A local dietitian took an in-depth look at some of the newest diet-trends among women at Greenwich Hospital on Wednesday. 

As a registered dietitian at Greenwich Hospital, who has worked in the field for about 13 years Erica Christ, says it's important for women to personalize their diet plan directly to their needs.  

"There's so much information out there," said Christ. "Its hard to decipher what's true, what's not, what works, and really personalizing a plan with a registered dietitian is the healthiest thing to do."  

"If I'm going to choose an animal product, that I would be sure it's organic," said Nancy Duffy. 

"When I do eat animal protein," said Greenwich Resident Dale Troy. "I often find things at stores or prepared foods and it's clearly not organic and I may think twice about doing that."  

She says contrary to public concern, she has not seen an increase in any type of bacterial infection from people eating organic fruits and vegetables versus those treated with pesticides. She also tells us menopause and weight changes are the most common concern among women trying to maintain a balance diet. 

"Their struggle with losing weight," said Christ. "Losing body fat and maintaining their muscle mass, while people who've exercised and have eaten healthy for years and all of a sudden going through menopause throws their body out of whack and their weight changes because of it and their challenge is with weight maintenance change as well."

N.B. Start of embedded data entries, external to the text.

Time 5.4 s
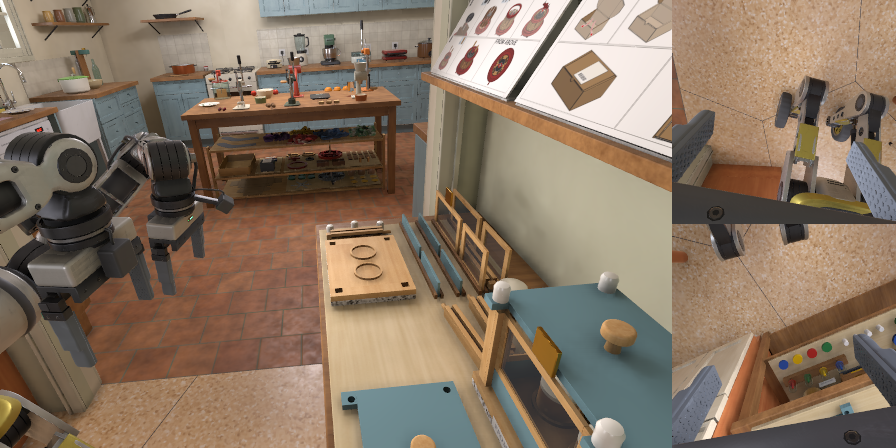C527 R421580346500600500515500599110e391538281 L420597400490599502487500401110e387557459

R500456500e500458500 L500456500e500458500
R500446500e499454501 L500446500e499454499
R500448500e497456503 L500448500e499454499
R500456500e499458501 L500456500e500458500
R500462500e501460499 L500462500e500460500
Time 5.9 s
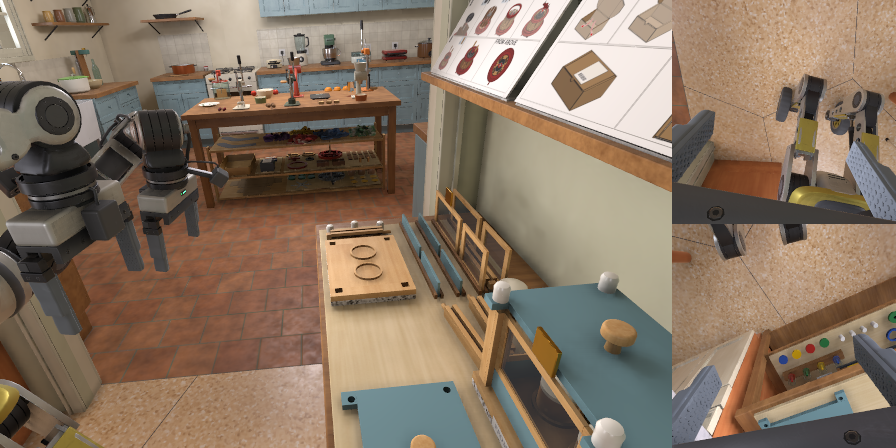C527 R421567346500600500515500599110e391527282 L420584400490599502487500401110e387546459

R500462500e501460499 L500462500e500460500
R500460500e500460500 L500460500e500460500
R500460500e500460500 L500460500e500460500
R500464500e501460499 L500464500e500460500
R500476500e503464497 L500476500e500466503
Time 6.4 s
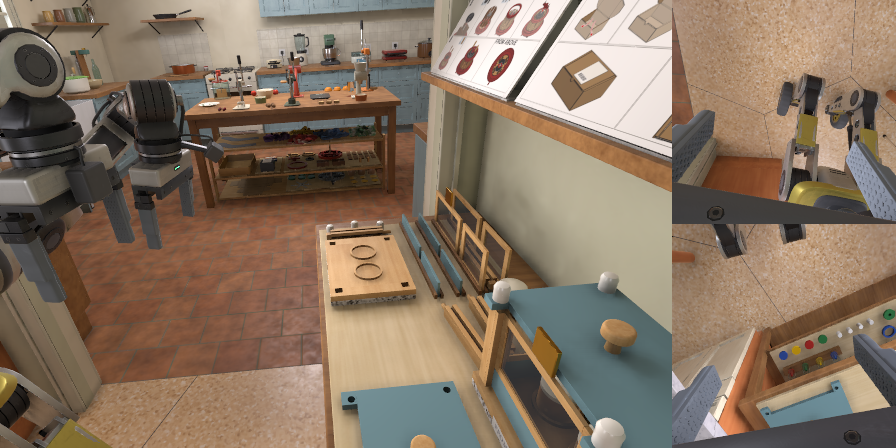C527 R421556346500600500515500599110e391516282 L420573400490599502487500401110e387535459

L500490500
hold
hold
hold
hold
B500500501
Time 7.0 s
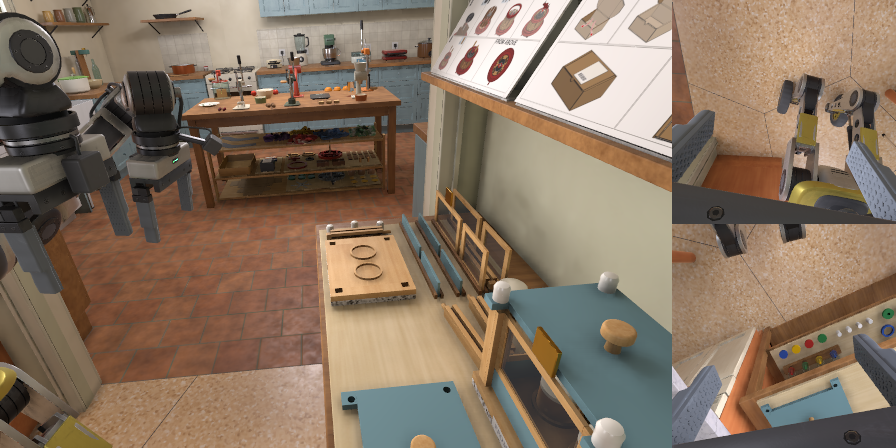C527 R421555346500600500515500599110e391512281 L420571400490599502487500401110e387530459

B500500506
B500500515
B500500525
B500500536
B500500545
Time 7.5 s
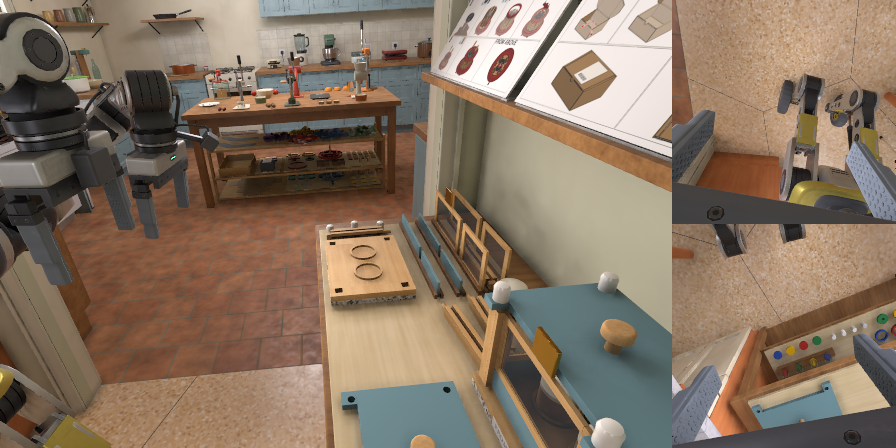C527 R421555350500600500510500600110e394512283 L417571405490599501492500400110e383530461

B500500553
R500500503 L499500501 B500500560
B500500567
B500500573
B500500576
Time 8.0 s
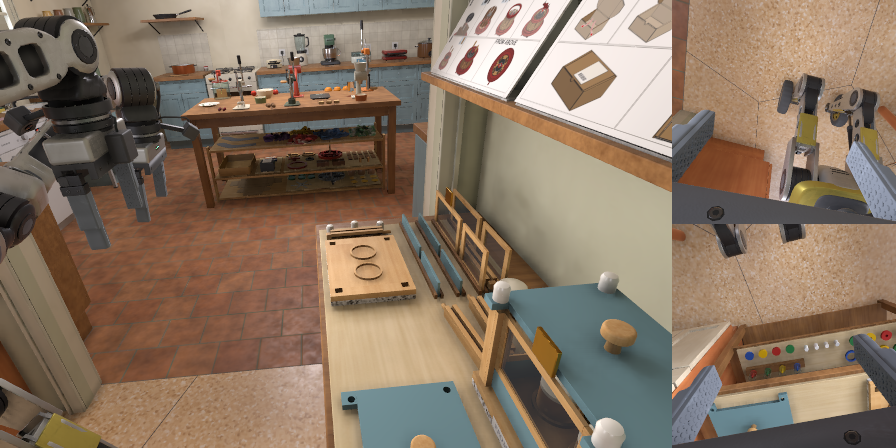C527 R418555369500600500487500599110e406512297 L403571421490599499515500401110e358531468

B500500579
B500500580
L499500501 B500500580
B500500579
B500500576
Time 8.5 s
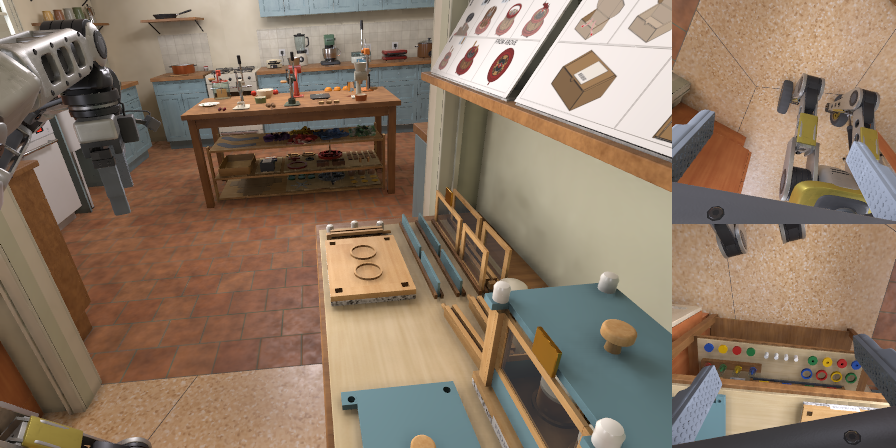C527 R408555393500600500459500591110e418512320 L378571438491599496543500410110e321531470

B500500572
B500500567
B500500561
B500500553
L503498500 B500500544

Christ tells us many women on strict juicing diets can potentially struggle will certain illnesses, especially if they lack essential proteins. She says one of the body's defense mechanisms can be found simply in chewing fruits and vegetables rather then blending them.  

"Your body starts the digestion process and in that process in that beginning part of digestion," said Christ. "Certain disease fighting properties are release from certain plant foods so when you eliminate the chewing from the intake of fruits and vegetables, you're eliminating that opportunity to release different phytochemicals or disease fighting properties from those foods."